Blitar – Di tengah perubahan pola konsumsi masyarakat, inovasi pangan sehat dan ramah lingkungan menjadi sorotan. Hendra Susanto, S.Pd., M.Kes., Ph.D., dosen Universitas Negeri Malang (UM), memperkenalkan produk Rolade Jamur Tiram sebagai pengganti nasi yang kaya gizi dan mendukung keberlanjutan. Program ini merupakan bagian dari pengabdian masyarakat yang dilaksanakan oleh tim UM bekerja sama dengan UD Zaida Jamur Tiram pada Sabtu (09/11).
“Rolade jamur tiram ini tidak hanya menawarkan variasi pangan sehat, tetapi juga memberdayakan ekonomi lokal dengan memanfaatkan potensi besar jamur tiram,” ujar Hendra. Produk ini diharapkan mampu mengurangi ketergantungan masyarakat pada nasi sebagai sumber karbohidrat utama, sekaligus mengurangi dampak lingkungan.
Selama pelatihan, masyarakat diperkenalkan pada teknik sederhana dalam pengolahan jamur tiram menjadi rolade siap konsumsi. Proses ini dimulai dari pemilihan bahan berkualitas, pencampuran dengan bumbu alami, hingga pembentukan rolade. Peserta juga diajarkan teknik pengemasan yang aman dan menarik agar produk ini siap bersaing di pasar.
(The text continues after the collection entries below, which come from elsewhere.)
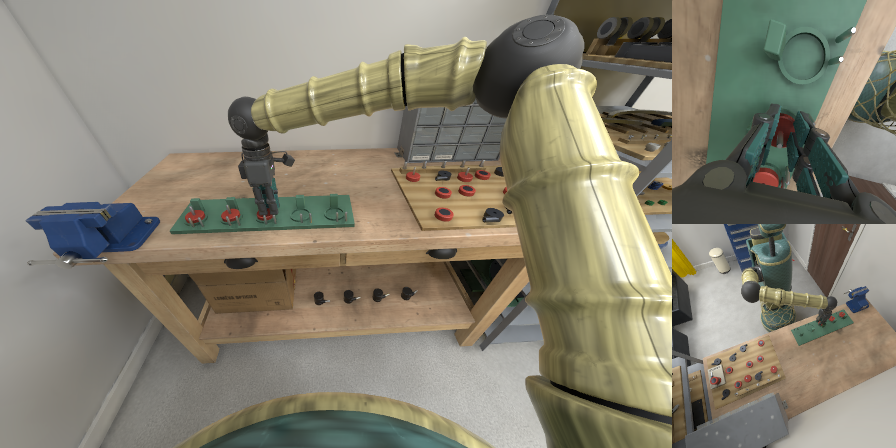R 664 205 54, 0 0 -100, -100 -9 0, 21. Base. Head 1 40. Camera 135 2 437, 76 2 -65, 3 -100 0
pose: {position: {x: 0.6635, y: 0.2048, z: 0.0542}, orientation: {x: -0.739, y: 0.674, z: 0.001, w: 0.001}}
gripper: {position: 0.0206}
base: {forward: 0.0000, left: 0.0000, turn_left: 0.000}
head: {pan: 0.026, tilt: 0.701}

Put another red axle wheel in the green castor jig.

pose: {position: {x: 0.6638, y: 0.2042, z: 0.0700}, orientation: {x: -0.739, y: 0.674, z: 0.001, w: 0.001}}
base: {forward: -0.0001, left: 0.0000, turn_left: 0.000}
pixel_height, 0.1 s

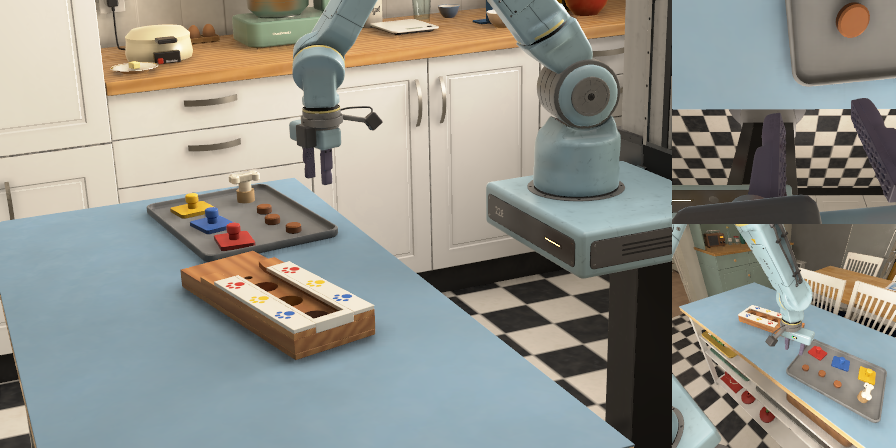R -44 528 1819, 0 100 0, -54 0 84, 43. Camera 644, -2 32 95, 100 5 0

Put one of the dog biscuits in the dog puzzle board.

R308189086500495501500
Peran UD Zaida Jamur Tiram sebagai mitra lokal sangat penting dalam mendukung keberhasilan program ini. Selain pelatihan teknis, mereka juga mendapatkan pengetahuan tentang pemasaran dan branding produk untuk memperluas jaringan pasar. “Sinergi antara akademisi dan pelaku usaha lokal menciptakan nilai tambah bagi pengembangan produk pangan lokal,” tambah Hendra.
Inisiatif ini mendukung Sustainable Development Goals (SDGs) nomor 11 tentang kota dan permukiman yang berkelanjutan, dengan mendorong diversifikasi pangan berbasis bahan lokal. Hendra menyatakan, “Produk seperti Rolade Jamur dapat menjadi bagian dari gaya hidup perkotaan yang mengutamakan kesehatan dan keberlanjutan lingkungan.”
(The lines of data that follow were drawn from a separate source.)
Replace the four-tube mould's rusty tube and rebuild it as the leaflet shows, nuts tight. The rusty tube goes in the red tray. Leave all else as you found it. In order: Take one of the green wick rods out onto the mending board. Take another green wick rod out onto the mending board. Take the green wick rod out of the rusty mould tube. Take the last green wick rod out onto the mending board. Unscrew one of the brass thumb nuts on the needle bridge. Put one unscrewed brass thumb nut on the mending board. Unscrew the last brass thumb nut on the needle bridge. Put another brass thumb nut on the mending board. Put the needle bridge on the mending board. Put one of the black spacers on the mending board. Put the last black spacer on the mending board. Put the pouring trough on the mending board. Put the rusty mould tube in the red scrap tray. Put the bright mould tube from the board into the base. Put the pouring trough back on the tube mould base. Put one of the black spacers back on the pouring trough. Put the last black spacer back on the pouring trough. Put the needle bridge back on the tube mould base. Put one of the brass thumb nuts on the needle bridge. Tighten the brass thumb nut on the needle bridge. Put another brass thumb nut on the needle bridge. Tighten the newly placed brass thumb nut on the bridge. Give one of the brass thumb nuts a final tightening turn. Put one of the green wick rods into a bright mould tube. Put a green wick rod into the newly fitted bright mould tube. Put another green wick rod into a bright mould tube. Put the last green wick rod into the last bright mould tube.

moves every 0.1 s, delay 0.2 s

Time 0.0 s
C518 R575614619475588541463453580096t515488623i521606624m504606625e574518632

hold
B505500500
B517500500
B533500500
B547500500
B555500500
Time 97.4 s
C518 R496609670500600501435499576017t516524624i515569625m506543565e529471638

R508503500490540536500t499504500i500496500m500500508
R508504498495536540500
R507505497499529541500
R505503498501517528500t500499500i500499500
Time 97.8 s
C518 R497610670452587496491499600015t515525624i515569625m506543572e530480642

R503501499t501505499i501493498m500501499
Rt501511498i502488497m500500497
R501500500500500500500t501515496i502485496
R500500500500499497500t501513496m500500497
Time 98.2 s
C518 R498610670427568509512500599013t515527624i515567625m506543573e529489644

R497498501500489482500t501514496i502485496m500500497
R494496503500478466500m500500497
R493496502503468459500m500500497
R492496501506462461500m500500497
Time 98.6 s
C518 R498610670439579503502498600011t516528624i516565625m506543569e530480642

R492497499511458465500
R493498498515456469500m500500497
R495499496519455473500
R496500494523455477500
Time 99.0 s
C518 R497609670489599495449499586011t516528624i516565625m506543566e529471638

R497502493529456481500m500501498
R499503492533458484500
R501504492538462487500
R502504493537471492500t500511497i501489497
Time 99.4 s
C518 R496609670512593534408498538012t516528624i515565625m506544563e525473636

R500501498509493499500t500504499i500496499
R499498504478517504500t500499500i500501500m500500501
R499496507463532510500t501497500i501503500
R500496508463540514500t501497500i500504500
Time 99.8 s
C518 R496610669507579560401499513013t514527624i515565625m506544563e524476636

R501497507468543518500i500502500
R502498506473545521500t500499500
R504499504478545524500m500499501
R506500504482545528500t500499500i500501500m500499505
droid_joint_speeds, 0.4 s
Melalui inovasi dan kolaborasi, produk Rolade Jamur diharapkan mampu menginspirasi lebih banyak pihak untuk menciptakan alternatif pangan lokal yang bermanfaat bagi kesehatan dan ekonomi masyarakat. Inisiatif ini menegaskan bahwa pangan sehat bisa dikembangkan tanpa mengorbankan aspek keberlanjutan dan dapat berperan sebagai motor penggerak pembangunan ekonomi yang inklusif dan berkelanjutan.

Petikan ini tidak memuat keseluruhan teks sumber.